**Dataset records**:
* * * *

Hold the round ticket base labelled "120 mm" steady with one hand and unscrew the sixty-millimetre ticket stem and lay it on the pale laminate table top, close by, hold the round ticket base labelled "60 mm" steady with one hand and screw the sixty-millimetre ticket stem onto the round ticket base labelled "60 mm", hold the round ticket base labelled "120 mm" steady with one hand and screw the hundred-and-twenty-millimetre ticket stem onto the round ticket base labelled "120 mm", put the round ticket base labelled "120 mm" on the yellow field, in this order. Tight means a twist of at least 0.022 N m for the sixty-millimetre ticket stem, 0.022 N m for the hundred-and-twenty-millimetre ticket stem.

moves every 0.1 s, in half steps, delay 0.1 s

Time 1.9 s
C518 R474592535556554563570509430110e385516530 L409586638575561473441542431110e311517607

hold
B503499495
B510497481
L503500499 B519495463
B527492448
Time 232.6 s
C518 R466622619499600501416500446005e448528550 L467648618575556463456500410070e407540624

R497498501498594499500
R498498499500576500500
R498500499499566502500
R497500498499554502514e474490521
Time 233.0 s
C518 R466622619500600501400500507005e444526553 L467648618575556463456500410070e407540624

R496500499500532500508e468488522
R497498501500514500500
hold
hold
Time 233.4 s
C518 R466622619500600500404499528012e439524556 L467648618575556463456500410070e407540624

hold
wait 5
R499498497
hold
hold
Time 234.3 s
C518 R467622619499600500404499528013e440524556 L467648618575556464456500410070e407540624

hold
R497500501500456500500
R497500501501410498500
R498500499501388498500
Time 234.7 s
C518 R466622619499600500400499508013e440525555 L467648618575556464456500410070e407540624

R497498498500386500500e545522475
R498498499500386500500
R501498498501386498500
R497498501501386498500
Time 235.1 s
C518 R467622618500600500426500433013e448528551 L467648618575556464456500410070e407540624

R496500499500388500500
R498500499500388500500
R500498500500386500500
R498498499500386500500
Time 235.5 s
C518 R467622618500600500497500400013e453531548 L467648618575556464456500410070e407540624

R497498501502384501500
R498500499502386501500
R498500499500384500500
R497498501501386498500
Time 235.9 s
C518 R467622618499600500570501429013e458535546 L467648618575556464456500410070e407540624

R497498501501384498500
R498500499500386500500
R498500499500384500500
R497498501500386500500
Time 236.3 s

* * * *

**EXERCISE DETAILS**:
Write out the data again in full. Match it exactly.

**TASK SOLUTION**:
Hold the round ticket base labelled "120 mm" steady with one hand and unscrew the sixty-millimetre ticket stem and lay it on the pale laminate table top, close by, hold the round ticket base labelled "60 mm" steady with one hand and screw the sixty-millimetre ticket stem onto the round ticket base labelled "60 mm", hold the round ticket base labelled "120 mm" steady with one hand and screw the hundred-and-twenty-millimetre ticket stem onto the round ticket base labelled "120 mm", put the round ticket base labelled "120 mm" on the yellow field, in this order. Tight means a twist of at least 0.022 N m for the sixty-millimetre ticket stem, 0.022 N m for the hundred-and-twenty-millimetre ticket stem.

moves every 0.1 s, in half steps, delay 0.1 s

Time 1.9 s
C518 R474592535556554563570509430110e385516530 L409586638575561473441542431110e311517607

hold
B503499495
B510497481
L503500499 B519495463
B527492448
Time 232.6 s
C518 R466622619499600501416500446005e448528550 L467648618575556463456500410070e407540624

R497498501498594499500
R498498499500576500500
R498500499499566502500
R497500498499554502514e474490521
Time 233.0 s
C518 R466622619500600501400500507005e444526553 L467648618575556463456500410070e407540624

R496500499500532500508e468488522
R497498501500514500500
hold
hold
Time 233.4 s
C518 R466622619500600500404499528012e439524556 L467648618575556463456500410070e407540624

hold
wait 5
R499498497
hold
hold
Time 234.3 s
C518 R467622619499600500404499528013e440524556 L467648618575556464456500410070e407540624

hold
R497500501500456500500
R497500501501410498500
R498500499501388498500
Time 234.7 s
C518 R466622619499600500400499508013e440525555 L467648618575556464456500410070e407540624

R497498498500386500500e545522475
R498498499500386500500
R501498498501386498500
R497498501501386498500
Time 235.1 s
C518 R467622618500600500426500433013e448528551 L467648618575556464456500410070e407540624

R496500499500388500500
R498500499500388500500
R500498500500386500500
R498498499500386500500
Time 235.5 s
C518 R467622618500600500497500400013e453531548 L467648618575556464456500410070e407540624

R497498501502384501500
R498500499502386501500
R498500499500384500500
R497498501501386498500
Time 235.9 s
C518 R467622618499600500570501429013e458535546 L467648618575556464456500410070e407540624

R497498501501384498500
R498500499500386500500
R498500499500384500500
R497498501500386500500
Time 236.3 s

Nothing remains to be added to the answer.